About the Role
We are looking for a Staff Backend Platform Engineer with deep expertise in distributed systems, microservices architecture, and cloud-native backend engineering. This role requires strong operational excellence, ensuring system reliability, scalability, and observability while driving best practices in incident management, performance tuning, and automation.
Key Responsibilities
System Architecture & Scalability
- Design & Build: Architect and develop scalable, fault-tolerant backend systems
- Microservices Development: Implement microservices using Go, Java, or Python, ensuring high availability and resilience.
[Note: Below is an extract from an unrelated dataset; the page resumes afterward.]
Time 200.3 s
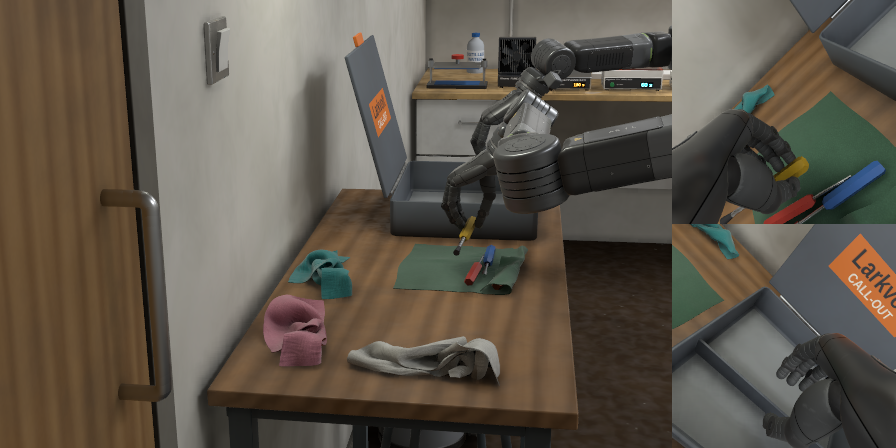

- Cloud & Kubernetes: Deploy and manage applications on AWS, GCP, or Azure with Kubernetes (EKS, GKE, AKS).
- Event-Driven Architectures: Work with Kafka, Pulsar, RabbitMQ for distributed messaging and streaming workloads.
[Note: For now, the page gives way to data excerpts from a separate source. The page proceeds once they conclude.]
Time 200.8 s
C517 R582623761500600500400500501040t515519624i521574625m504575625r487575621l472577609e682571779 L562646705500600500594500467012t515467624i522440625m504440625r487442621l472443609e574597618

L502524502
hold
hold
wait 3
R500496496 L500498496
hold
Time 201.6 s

Operational Excellence & Incident Management
- Reliability & Resilience: Implement best practices for graceful degradation, retries, circuit breakers, and auto-scaling.
- Incident Response & On-Call Management: Define SLAs/SLIs/SLOs, set up robust alerting & escalation processes for incident handling.
- Postmortems & RCA (Root Cause Analysis): Lead post-incident analysis, drive corrective actions, and improve system reliability.
- Observability & Monitoring: Define and implement logging, monitoring, and distributed tracing using Prometheus, OpenTelemetry, Grafana, Datadog.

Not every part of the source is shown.